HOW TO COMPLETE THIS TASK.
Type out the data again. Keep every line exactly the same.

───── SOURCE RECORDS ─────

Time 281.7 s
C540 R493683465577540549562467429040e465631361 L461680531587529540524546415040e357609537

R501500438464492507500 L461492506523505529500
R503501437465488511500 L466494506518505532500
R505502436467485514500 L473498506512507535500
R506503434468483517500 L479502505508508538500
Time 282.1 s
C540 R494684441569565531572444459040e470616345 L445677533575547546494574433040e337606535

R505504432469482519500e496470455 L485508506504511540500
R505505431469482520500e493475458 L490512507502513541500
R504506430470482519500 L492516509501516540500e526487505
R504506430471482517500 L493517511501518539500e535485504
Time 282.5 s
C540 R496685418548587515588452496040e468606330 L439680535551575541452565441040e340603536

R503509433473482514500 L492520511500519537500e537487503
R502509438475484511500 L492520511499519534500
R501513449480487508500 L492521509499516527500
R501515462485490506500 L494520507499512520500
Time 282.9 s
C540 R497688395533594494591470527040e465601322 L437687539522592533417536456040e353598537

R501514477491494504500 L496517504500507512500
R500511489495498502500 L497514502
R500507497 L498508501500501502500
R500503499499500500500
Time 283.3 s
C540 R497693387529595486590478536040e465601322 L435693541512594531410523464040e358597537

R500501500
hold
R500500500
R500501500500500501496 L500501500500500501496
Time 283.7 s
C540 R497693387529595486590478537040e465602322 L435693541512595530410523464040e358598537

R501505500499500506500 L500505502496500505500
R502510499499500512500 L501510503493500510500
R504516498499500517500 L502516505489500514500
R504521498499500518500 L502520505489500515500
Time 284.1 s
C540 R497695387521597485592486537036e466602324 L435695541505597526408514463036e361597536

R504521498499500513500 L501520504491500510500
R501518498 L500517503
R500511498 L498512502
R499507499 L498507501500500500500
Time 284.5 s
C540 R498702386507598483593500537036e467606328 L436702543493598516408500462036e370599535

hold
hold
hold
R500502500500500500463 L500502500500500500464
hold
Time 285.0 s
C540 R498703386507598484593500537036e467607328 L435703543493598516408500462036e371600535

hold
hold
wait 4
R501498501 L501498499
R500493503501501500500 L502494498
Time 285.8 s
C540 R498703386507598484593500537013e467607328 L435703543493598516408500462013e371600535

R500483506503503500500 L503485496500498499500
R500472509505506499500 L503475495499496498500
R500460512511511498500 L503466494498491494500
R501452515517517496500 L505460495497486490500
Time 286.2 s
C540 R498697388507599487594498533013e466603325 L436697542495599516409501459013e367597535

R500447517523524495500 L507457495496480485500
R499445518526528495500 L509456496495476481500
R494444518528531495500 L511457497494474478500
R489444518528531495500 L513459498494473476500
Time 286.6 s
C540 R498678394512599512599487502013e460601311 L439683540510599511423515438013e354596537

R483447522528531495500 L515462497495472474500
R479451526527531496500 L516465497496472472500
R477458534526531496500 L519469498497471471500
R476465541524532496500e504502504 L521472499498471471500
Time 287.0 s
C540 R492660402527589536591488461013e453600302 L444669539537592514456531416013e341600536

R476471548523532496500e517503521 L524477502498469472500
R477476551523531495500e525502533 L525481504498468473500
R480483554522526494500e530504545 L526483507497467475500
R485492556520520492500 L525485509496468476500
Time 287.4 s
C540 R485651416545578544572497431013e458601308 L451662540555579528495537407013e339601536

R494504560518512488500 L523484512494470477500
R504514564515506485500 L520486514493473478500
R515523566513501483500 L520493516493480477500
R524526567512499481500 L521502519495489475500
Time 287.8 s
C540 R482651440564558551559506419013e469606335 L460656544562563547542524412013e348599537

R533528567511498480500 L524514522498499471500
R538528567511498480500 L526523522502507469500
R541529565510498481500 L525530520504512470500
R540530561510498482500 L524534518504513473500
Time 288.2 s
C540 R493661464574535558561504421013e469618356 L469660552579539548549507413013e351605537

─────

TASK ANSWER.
Time 281.7 s
C540 R493683465577540549562467429040e465631361 L461680531587529540524546415040e357609537

R501500438464492507500 L461492506523505529500
R503501437465488511500 L466494506518505532500
R505502436467485514500 L473498506512507535500
R506503434468483517500 L479502505508508538500
Time 282.1 s
C540 R494684441569565531572444459040e470616345 L445677533575547546494574433040e337606535

R505504432469482519500e496470455 L485508506504511540500
R505505431469482520500e493475458 L490512507502513541500
R504506430470482519500 L492516509501516540500e526487505
R504506430471482517500 L493517511501518539500e535485504
Time 282.5 s
C540 R496685418548587515588452496040e468606330 L439680535551575541452565441040e340603536

R503509433473482514500 L492520511500519537500e537487503
R502509438475484511500 L492520511499519534500
R501513449480487508500 L492521509499516527500
R501515462485490506500 L494520507499512520500
Time 282.9 s
C540 R497688395533594494591470527040e465601322 L437687539522592533417536456040e353598537

R501514477491494504500 L496517504500507512500
R500511489495498502500 L497514502
R500507497 L498508501500501502500
R500503499499500500500
Time 283.3 s
C540 R497693387529595486590478536040e465601322 L435693541512594531410523464040e358597537

R500501500
hold
R500500500
R500501500500500501496 L500501500500500501496
Time 283.7 s
C540 R497693387529595486590478537040e465602322 L435693541512595530410523464040e358598537

R501505500499500506500 L500505502496500505500
R502510499499500512500 L501510503493500510500
R504516498499500517500 L502516505489500514500
R504521498499500518500 L502520505489500515500
Time 284.1 s
C540 R497695387521597485592486537036e466602324 L435695541505597526408514463036e361597536

R504521498499500513500 L501520504491500510500
R501518498 L500517503
R500511498 L498512502
R499507499 L498507501500500500500
Time 284.5 s
C540 R498702386507598483593500537036e467606328 L436702543493598516408500462036e370599535

hold
hold
hold
R500502500500500500463 L500502500500500500464
hold
Time 285.0 s
C540 R498703386507598484593500537036e467607328 L435703543493598516408500462036e371600535

hold
hold
wait 4
R501498501 L501498499
R500493503501501500500 L502494498
Time 285.8 s
C540 R498703386507598484593500537013e467607328 L435703543493598516408500462013e371600535

R500483506503503500500 L503485496500498499500
R500472509505506499500 L503475495499496498500
R500460512511511498500 L503466494498491494500
R501452515517517496500 L505460495497486490500
Time 286.2 s
C540 R498697388507599487594498533013e466603325 L436697542495599516409501459013e367597535

R500447517523524495500 L507457495496480485500
R499445518526528495500 L509456496495476481500
R494444518528531495500 L511457497494474478500
R489444518528531495500 L513459498494473476500
Time 286.6 s
C540 R498678394512599512599487502013e460601311 L439683540510599511423515438013e354596537

R483447522528531495500 L515462497495472474500
R479451526527531496500 L516465497496472472500
R477458534526531496500 L519469498497471471500
R476465541524532496500e504502504 L521472499498471471500
Time 287.0 s
C540 R492660402527589536591488461013e453600302 L444669539537592514456531416013e341600536

R476471548523532496500e517503521 L524477502498469472500
R477476551523531495500e525502533 L525481504498468473500
R480483554522526494500e530504545 L526483507497467475500
R485492556520520492500 L525485509496468476500
Time 287.4 s
C540 R485651416545578544572497431013e458601308 L451662540555579528495537407013e339601536

R494504560518512488500 L523484512494470477500
R504514564515506485500 L520486514493473478500
R515523566513501483500 L520493516493480477500
R524526567512499481500 L521502519495489475500
Time 287.8 s
C540 R482651440564558551559506419013e469606335 L460656544562563547542524412013e348599537

R533528567511498480500 L524514522498499471500
R538528567511498480500 L526523522502507469500
R541529565510498481500 L525530520504512470500
R540530561510498482500 L524534518504513473500
Time 288.2 s
C540 R493661464574535558561504421013e469618356 L469660552579539548549507413013e351605537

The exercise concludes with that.